Countdown. I am leaving Czech Republic in 15 days. I am happy - but sad. Once more I dont know what is awaiting me. Back in Chemnitz I might have to start a new life again. Most of my friends are not there anymore - and the ones that are there... I dont know if it will still be the same. 13 months have passed so fast - I remember my arrival on the 28th last year and also I have a million things in mind that I still wanted to do here. On the other hand I feel like I have been living here for all my life! I like it so much! The town, all the buildings, the 2 parks in the summer, my flat, even my work - and of course the people. Some weeks ago I thought I wouldnt miss them so much when being back in Germany. Now I know that I was wrong! So wrong! I am missing them already! They became so important. Most of them I have only met in October... our Newies... but still we became really good friends within these 5 months. Then there are the people I have been knowing right from the start. That is so special! They are the ones that can see how much this experience has changed me - that know what every single day here meant to me - the good ones - but especially the bad ones.

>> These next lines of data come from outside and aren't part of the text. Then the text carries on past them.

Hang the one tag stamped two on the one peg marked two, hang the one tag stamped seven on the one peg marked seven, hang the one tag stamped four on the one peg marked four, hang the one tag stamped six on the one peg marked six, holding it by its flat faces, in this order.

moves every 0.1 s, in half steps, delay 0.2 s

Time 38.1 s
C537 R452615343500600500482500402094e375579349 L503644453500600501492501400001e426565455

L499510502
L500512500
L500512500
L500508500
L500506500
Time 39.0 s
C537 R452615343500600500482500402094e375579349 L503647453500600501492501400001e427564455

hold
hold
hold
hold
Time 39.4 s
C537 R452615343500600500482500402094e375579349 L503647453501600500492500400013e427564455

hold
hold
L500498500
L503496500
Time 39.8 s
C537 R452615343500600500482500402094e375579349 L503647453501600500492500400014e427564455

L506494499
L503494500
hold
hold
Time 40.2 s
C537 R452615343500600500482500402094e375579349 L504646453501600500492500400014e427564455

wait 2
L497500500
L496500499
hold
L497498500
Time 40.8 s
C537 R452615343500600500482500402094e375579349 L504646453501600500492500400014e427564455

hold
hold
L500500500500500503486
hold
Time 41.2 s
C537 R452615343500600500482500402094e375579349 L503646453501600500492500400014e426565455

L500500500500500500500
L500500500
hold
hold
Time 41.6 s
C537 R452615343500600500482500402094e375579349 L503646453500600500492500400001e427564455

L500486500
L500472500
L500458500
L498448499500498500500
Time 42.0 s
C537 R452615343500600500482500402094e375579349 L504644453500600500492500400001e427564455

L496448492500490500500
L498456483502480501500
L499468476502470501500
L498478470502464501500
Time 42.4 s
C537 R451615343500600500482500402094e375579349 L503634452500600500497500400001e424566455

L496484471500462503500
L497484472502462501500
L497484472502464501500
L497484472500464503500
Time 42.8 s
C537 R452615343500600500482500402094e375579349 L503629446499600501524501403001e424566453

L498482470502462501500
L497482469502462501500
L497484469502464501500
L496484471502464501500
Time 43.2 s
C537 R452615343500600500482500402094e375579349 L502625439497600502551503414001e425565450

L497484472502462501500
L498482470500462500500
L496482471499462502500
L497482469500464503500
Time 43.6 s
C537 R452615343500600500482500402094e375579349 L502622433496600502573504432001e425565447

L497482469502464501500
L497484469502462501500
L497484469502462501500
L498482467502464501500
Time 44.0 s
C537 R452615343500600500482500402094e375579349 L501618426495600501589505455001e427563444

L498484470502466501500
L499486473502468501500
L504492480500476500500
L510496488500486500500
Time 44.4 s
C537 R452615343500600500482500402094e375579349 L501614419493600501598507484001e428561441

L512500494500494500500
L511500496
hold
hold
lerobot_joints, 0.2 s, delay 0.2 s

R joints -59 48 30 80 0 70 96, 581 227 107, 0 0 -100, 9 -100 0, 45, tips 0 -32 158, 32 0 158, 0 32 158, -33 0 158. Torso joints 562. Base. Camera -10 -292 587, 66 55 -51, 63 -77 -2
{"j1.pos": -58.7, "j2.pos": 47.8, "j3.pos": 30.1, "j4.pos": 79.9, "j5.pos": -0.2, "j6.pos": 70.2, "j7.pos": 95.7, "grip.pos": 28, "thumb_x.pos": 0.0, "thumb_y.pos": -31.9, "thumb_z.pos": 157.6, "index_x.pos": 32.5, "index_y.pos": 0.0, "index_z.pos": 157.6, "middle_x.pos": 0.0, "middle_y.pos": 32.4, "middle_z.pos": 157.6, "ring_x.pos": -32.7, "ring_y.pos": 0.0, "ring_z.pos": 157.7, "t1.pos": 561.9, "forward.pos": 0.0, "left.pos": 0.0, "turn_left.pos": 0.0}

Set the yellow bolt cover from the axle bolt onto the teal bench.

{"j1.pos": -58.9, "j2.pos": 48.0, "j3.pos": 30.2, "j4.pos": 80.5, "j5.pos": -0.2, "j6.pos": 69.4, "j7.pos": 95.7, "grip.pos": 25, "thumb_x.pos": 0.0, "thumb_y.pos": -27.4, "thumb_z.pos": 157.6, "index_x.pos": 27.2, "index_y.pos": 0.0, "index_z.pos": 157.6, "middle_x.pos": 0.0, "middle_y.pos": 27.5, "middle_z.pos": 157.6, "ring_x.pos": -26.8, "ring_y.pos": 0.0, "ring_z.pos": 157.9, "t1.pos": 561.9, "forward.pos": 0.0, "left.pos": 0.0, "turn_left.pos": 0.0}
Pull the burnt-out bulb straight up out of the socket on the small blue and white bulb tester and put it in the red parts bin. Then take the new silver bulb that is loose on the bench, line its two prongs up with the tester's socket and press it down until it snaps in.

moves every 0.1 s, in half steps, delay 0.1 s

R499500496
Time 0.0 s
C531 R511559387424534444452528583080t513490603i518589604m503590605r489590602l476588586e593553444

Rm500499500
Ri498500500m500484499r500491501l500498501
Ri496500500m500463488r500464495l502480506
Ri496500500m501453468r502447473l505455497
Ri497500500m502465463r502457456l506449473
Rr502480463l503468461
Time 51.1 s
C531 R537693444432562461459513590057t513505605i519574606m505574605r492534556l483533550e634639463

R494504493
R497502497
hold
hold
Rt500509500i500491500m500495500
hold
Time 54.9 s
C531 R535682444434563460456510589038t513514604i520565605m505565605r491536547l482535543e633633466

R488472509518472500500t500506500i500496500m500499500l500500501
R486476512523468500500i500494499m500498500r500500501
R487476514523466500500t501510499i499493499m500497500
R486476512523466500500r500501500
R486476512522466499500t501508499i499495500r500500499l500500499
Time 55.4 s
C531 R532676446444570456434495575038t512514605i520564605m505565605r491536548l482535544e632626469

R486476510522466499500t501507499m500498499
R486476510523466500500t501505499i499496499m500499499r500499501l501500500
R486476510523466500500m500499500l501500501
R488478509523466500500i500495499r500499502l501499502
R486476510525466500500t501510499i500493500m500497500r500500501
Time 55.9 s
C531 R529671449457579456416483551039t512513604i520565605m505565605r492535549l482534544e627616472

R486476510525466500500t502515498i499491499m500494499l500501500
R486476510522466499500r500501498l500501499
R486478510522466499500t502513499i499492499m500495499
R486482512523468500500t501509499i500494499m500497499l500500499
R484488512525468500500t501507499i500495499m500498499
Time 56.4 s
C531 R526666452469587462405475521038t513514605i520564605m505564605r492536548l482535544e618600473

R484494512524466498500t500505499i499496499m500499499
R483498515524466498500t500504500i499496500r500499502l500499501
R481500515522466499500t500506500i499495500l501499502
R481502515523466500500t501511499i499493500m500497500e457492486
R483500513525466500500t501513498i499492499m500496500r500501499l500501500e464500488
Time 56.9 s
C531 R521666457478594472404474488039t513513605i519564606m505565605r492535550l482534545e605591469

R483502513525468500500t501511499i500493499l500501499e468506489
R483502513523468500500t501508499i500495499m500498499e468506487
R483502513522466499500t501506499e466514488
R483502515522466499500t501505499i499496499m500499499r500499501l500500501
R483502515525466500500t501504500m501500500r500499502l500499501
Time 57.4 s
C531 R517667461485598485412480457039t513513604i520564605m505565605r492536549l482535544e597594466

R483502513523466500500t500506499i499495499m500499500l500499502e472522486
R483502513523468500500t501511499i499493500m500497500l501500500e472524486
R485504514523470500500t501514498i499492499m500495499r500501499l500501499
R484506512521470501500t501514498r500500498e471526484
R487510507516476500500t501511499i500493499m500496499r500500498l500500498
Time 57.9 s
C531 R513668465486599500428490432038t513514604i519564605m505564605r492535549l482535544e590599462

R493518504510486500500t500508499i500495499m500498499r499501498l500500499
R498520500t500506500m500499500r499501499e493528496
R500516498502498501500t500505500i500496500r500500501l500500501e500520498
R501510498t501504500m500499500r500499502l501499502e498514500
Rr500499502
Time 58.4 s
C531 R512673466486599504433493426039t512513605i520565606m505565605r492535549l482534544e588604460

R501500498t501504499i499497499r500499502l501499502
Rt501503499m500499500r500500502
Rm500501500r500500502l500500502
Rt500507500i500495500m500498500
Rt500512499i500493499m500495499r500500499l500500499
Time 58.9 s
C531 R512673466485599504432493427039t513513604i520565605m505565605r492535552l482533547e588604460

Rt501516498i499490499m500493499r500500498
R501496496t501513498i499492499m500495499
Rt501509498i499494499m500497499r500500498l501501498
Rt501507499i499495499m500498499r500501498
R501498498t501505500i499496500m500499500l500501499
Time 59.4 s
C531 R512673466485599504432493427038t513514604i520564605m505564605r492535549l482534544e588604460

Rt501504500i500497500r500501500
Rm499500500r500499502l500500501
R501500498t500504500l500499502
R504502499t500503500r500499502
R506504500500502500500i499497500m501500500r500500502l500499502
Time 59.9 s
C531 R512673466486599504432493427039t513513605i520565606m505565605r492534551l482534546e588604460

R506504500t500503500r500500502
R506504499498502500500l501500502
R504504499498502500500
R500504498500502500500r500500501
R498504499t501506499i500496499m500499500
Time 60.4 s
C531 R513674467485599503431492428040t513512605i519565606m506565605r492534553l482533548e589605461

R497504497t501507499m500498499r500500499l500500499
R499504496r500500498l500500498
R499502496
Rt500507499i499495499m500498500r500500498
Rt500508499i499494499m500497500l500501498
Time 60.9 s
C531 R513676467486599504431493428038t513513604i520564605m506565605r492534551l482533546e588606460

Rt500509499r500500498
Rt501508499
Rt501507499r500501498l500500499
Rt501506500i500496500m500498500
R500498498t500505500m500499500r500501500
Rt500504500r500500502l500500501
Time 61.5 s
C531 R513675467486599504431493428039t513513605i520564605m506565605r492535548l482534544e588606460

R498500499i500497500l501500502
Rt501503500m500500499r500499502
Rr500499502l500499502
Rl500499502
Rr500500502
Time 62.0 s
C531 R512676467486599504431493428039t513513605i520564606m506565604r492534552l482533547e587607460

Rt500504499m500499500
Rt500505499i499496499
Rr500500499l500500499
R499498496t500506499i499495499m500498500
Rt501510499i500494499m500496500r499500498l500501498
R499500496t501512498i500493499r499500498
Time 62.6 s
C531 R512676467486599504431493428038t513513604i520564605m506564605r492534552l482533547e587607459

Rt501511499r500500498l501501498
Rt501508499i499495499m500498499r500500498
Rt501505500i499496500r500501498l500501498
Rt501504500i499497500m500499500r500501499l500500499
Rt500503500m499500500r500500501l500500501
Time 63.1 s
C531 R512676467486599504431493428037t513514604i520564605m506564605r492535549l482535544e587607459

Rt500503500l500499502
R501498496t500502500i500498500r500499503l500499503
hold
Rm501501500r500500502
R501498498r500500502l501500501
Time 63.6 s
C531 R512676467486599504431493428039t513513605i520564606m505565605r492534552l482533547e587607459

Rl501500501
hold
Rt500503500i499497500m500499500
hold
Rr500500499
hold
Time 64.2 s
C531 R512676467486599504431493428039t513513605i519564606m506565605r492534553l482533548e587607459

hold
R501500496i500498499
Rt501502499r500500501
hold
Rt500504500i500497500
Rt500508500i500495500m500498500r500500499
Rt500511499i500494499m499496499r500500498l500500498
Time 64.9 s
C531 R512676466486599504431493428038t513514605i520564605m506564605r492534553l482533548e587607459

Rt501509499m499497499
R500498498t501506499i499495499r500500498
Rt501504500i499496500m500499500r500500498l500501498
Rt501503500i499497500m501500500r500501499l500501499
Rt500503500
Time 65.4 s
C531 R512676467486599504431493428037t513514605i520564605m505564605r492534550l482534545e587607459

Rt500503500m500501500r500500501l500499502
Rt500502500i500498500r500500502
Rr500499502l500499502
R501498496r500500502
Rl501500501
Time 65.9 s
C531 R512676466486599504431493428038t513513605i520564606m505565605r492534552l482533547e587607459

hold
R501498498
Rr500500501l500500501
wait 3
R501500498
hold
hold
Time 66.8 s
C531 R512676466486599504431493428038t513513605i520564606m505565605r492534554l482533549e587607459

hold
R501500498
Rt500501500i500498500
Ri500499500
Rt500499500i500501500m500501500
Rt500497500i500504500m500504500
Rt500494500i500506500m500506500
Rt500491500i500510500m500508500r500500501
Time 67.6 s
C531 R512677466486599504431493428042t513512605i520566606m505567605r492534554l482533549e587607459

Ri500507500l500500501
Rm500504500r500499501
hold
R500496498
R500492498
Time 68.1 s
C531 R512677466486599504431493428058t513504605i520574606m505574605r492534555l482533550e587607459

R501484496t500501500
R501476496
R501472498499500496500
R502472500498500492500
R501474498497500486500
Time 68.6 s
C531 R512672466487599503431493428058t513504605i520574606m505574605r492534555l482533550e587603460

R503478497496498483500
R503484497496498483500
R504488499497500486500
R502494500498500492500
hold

The ones where I was completely lost and down. Where I was thinking about going back and quitting everything started here. The ones where I was doubting all my friendships and even my whole life. The ones where I was growing and finding out that not everything can be easy and not everything is going according to plans - yet everything has a meaning and teaches you something useful. Thats what I appreciate now - and thats what will stay with me... in Germany... and wherever else I will go.

Monday, March 14, 2005

in love

... with the right man. I am! I found him and I still can't believe it. How sometimes someone just steps into your life. Like a star in the sky that you just notice one night because everything around you is so dark that you can see this one star shining so bright - for you. And you don't let it go again! It's a spot - there for you all the time from now on! The nice thing is that it makes you shine as well and together the entire world starts looking so much nicer because of two shining stars! It's such a miracle! Love.

Friday, March 11, 2005

patient

All computers in our office are so slow! It takes about 5 minutes to send one single email! As we are now writing to all LCs and also to about 20 others to invite them to our Good-bye Party next week we will be sitting here for at least 2 hours! What million other things could be done in these two hours!! Clothes could be cleaned, books read, mothers called, cakes baked, baths taken... non of all that is so important... so actually... its not so bad to have slow computers when thinking about it now... and maybe somewhere else its even worse :)

on time

I'm never on time... I'm trying... but: no!

Today I was late for work again... 45 min!! What about my German genes?? They don't exist in me!! In this sense I would say my parents were doing a really bad job!! Sometimes this makes me feel really bad... I have good excuses though - a long list :) and they work - at least to calm myself down!!